Backpropagation is the main algorithm used for training neural networks with hidden layers. The main idea is that you can calculate an estimate for how much the error in the output node is based on the errors in the weights of the node before it.

It does so by:

  1. Starting with the error in the output layer, calculate the gradient descent for the weights of the previous layer
  2. Propagate error back one layer. Update weights
  3. Repeat this process until the input layer is reached.

Intuition

  • Backprop is “[[Chain Rule of Calculus]]” at scale.
  • A neural net is a long chain of differentiable operations ([[Dot Products]] + bias, activation, more [[Layers]], then a [[Loss]]).
  • To update a weight, we need to ask “if I nudge this weight a tiny bit, how much does the final loss change?”. That’s basically what Chain Rule is meant to help with.
  • The “shape” of backprop is local derivative × local derivative × local derivative x ..

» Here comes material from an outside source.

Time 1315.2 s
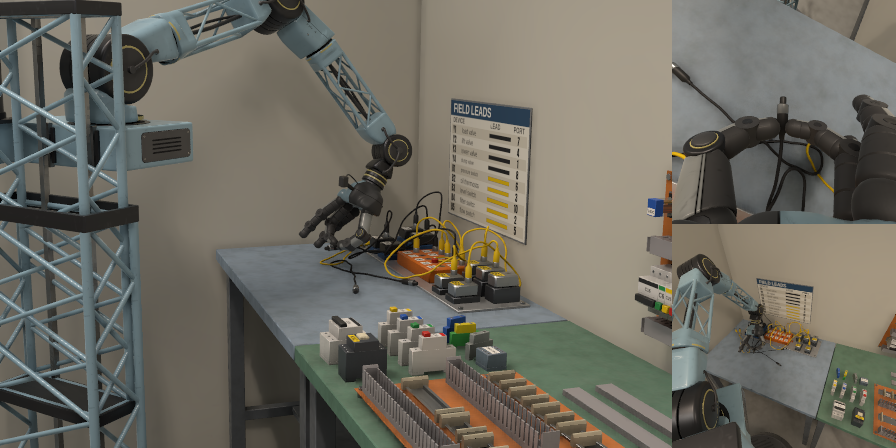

Another way to think about it: Think of the forward pass as a graph of operations. Backprop sends a single number backwards:

  1. Each node receives an upstream gradient (how much the loss changes if this node changes).
  2. The node multiplies by its local derivative.
  3. It passes that product to its inputs.
    That is just the chain rule applied repeatedly.

Backprop

Complex Stuff

  • Why Machines Learn, Chapter 3, Page 88-94 describe the curious connection of Backprop with the LMS (Least Mean Squares) algorithm by Widrow and Hoff in 1959. In LMS, instead of calculating the entire gradient they decided to calculate only an estimate of it based on just one data point. Estimating a statistical parameter based on one sample is anathema but they went with it. They squared a single value of the error, squared it, then took the derivative of it without differentiating. It was an extremely noisy gradient based on an extremely noisy error. Yet LMS gets close to the minimum of the function because “by making the steps small, and having lots of them, we are getting the averaging effect that takes you down to the bottom of the bowl”.
  • The process of Backpropagation allows us “to calculate the derivatives backwards down any ordered table of operations, as long as the operations correspond to differentiable functions”. That final part is key – every link in that chain should be able to give us the functions derivative. (See Page 337 in Why Machines Learn).
  • Breaking the symmetry problem was done by two things: 1. Using sigmoid as activation function instead of binary function, 2. Using random initial weights instead of the same

Primary Resources

  • Chapter 10 in Why Machines Learn is all about Backprop. Good overview for intuition.
  • 3Blue1Brown’s Neural Networks course has Chapter 5 Backpropagation Calculus. It’s a good primer but math-heavy.